The Drum Beats of a Second Recession
If you read daily headlines – the constant drum beats of no job growth, declining housing prices, and European Debt Crisis can make you feel like you’re on a constant roller coaster and hanging on for your life. The reality is that the US and World economies are much interconnected. The US Banking and Mortgage Crisis sent us into a recession in 2008 and the European Debt Crisis is hurting banks once again threatening to stall recovery and send the US back in to recession.
In the August 2011 the Bureau of Labor Statistics reported that the US economy added zero new jobs and the Nation’s Unemployment rate is holding steady at 9.1%. Job growth was actually negative for the June and July period because the previously report June and July numbers were adjusted down by 58,000 jobs.
The weaker than expected jobs outlook and concerns over European Debt and Banking defaults have resulted in an 18% correction in the US Equities market since 7/19/11. One positive is that the selloff in the stock market and flight of investor to less risky assets has resulted in rally in the bond market. The bond market rally has further pushed home mortgage rates to an all time low.

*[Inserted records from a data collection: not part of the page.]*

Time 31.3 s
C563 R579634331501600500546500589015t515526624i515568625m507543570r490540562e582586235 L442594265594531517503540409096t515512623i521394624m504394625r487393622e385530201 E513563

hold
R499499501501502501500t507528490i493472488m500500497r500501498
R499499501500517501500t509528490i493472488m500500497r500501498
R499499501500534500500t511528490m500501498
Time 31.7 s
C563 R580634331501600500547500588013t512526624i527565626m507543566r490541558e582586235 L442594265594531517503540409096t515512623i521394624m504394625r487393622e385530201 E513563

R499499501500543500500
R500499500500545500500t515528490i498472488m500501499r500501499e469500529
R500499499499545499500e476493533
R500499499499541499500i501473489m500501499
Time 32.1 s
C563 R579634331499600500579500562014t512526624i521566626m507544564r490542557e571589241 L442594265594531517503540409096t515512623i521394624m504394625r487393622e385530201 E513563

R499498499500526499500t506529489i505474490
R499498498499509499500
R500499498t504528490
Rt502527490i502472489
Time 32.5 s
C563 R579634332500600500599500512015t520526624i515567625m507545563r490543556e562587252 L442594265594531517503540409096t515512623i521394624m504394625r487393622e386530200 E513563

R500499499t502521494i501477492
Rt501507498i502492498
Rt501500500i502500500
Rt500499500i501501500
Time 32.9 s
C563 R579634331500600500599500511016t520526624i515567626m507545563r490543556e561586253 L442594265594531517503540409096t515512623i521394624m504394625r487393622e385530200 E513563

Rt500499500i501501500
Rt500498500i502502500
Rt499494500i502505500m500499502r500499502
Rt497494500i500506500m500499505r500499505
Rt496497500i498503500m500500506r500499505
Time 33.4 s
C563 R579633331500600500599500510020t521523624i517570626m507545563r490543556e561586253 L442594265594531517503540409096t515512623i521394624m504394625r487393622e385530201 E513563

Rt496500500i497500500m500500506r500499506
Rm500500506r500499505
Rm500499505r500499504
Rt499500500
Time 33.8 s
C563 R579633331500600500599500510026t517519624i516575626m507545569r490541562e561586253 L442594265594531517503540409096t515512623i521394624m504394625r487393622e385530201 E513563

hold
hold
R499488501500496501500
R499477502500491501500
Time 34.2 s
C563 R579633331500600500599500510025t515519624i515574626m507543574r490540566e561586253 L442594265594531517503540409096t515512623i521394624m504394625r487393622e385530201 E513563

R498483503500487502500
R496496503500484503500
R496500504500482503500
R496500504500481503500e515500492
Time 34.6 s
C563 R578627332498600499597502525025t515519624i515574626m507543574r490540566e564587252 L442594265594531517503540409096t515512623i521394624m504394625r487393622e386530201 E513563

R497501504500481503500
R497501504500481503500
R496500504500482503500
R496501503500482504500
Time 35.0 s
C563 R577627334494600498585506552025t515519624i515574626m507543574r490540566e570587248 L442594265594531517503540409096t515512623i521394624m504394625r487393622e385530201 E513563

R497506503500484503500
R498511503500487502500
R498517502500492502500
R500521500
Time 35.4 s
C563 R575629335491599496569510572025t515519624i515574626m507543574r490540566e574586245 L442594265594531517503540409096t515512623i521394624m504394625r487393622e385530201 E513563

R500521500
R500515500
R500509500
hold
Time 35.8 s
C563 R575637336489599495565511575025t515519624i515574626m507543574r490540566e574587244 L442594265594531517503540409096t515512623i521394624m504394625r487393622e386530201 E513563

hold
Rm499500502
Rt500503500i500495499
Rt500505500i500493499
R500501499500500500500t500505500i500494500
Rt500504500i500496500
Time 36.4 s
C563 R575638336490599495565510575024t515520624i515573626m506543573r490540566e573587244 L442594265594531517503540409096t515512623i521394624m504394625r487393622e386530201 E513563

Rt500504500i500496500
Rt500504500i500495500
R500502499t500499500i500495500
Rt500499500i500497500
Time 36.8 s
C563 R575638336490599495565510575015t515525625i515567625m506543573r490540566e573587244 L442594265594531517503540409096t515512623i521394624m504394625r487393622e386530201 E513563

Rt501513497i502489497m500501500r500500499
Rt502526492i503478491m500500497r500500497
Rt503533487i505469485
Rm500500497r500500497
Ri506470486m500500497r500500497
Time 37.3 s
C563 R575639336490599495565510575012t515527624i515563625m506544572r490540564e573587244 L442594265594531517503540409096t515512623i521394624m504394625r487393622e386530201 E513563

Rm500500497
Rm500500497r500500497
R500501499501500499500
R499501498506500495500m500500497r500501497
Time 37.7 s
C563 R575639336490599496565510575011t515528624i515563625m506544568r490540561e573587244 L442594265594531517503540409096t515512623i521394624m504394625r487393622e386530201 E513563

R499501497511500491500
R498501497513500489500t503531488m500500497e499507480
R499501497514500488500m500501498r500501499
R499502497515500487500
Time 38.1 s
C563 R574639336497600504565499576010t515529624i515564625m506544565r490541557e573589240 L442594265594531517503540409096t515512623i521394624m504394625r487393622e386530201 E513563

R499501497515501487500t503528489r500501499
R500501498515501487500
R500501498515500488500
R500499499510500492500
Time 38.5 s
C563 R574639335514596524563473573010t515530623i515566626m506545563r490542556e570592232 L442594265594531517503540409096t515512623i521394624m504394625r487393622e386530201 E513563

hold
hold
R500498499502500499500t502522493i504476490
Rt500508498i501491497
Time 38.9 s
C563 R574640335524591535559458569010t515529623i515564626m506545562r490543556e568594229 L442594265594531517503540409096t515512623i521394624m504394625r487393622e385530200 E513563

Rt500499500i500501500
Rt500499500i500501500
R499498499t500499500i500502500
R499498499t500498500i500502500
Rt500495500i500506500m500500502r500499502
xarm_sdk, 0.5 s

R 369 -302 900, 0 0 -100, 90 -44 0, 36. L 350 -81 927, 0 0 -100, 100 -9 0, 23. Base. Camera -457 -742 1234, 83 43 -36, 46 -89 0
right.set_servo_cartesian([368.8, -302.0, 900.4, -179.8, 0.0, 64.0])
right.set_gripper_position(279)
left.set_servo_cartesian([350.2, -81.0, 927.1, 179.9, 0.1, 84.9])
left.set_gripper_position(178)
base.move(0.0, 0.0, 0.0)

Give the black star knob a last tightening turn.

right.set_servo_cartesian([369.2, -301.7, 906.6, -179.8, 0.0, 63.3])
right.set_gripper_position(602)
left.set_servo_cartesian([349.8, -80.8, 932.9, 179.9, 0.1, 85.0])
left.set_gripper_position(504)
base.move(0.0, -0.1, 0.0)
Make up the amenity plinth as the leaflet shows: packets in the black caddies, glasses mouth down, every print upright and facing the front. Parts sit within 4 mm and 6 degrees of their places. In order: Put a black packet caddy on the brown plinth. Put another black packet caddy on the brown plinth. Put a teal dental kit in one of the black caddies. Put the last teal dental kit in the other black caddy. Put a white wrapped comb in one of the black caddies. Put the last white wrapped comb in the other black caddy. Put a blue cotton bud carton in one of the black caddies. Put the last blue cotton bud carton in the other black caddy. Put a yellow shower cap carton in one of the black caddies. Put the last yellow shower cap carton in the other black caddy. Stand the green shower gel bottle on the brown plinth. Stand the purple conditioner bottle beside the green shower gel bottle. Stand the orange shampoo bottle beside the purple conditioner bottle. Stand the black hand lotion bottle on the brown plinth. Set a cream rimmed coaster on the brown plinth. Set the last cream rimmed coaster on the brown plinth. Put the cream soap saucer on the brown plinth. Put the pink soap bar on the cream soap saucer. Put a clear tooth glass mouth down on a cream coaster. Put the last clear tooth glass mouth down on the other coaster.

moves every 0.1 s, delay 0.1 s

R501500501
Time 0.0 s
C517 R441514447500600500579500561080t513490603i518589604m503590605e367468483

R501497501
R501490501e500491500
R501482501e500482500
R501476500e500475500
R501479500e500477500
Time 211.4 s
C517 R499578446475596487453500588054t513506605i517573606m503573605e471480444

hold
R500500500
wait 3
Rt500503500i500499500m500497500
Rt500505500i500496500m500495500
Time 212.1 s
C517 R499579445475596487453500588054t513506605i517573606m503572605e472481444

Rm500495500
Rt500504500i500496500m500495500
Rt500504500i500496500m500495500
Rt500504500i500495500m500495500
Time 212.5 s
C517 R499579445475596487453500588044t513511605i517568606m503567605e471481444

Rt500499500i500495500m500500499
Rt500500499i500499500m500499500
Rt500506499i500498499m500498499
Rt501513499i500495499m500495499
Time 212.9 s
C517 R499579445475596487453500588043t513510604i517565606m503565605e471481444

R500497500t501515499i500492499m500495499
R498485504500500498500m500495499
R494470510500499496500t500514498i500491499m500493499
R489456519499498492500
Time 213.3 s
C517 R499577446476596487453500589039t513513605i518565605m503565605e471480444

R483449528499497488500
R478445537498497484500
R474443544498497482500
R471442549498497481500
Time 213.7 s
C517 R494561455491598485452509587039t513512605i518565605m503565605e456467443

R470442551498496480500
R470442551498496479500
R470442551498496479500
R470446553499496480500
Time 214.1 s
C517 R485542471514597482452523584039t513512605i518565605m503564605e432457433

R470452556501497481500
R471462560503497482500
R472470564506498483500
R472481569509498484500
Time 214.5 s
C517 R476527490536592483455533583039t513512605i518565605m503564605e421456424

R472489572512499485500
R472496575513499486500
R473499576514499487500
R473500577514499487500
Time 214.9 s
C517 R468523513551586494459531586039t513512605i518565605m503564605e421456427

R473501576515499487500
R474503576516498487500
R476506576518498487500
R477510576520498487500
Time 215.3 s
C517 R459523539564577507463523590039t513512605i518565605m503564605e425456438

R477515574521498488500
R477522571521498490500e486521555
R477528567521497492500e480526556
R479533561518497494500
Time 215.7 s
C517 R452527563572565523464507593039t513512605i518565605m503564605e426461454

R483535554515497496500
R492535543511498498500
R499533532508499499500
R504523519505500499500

So how should the typical consumer respond to the current market conditions? There is overwhelming political talk these day about balancing the budget, cutting spending and getting our fiscal house in order. We have little control on whether or not that will happen at the Federal and State level. However, consumers can take control of their own finances and cut expenses by refinancing that home at today’s historic low rates and limiting discretionary spending. Every effort should also be made to avoid the use of high rate consumer debt, bank transaction costs, and the penalties associated with delinquent property tax payments.